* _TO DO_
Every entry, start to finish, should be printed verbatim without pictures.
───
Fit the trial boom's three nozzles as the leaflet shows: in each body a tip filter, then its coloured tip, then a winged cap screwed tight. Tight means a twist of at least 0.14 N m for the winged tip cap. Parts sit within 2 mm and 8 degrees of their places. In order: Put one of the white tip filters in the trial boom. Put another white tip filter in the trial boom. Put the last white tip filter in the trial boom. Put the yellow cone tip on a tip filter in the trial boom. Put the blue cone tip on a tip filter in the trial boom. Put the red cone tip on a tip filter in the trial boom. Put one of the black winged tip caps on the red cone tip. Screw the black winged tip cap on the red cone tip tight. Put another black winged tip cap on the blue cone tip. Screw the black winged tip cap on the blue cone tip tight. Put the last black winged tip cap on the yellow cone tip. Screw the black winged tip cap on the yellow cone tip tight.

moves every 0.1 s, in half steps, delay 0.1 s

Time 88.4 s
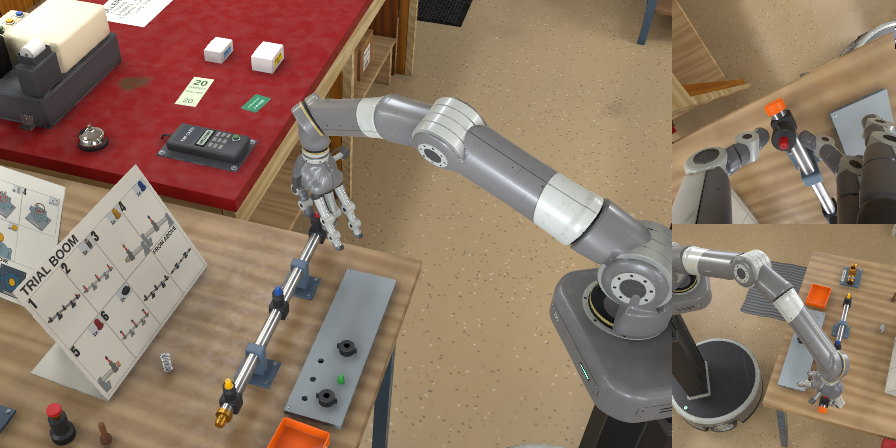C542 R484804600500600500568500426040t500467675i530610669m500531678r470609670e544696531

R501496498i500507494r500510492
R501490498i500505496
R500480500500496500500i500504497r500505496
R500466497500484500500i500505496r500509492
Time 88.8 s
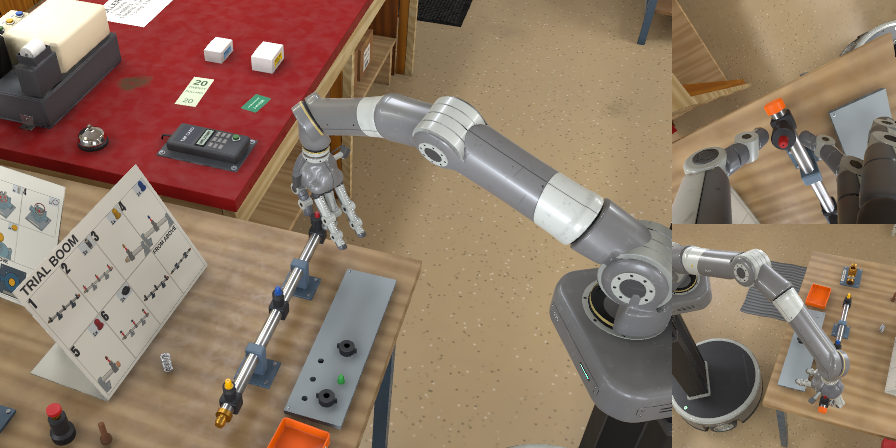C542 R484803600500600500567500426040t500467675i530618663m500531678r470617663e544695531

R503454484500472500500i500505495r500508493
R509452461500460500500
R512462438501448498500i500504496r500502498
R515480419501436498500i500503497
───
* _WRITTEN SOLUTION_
Fit the trial boom's three nozzles as the leaflet shows: in each body a tip filter, then its coloured tip, then a winged cap screwed tight. Tight means a twist of at least 0.14 N m for the winged tip cap. Parts sit within 2 mm and 8 degrees of their places. In order: Put one of the white tip filters in the trial boom. Put another white tip filter in the trial boom. Put the last white tip filter in the trial boom. Put the yellow cone tip on a tip filter in the trial boom. Put the blue cone tip on a tip filter in the trial boom. Put the red cone tip on a tip filter in the trial boom. Put one of the black winged tip caps on the red cone tip. Screw the black winged tip cap on the red cone tip tight. Put another black winged tip cap on the blue cone tip. Screw the black winged tip cap on the blue cone tip tight. Put the last black winged tip cap on the yellow cone tip. Screw the black winged tip cap on the yellow cone tip tight.

moves every 0.1 s, in half steps, delay 0.1 s

Time 88.4 s
C542 R484804600500600500568500426040t500467675i530610669m500531678r470609670e544696531

R501496498i500507494r500510492
R501490498i500505496
R500480500500496500500i500504497r500505496
R500466497500484500500i500505496r500509492
Time 88.8 s
C542 R484803600500600500567500426040t500467675i530618663m500531678r470617663e544695531

R503454484500472500500i500505495r500508493
R509452461500460500500
R512462438501448498500i500504496r500502498
R515480419501436498500i500503497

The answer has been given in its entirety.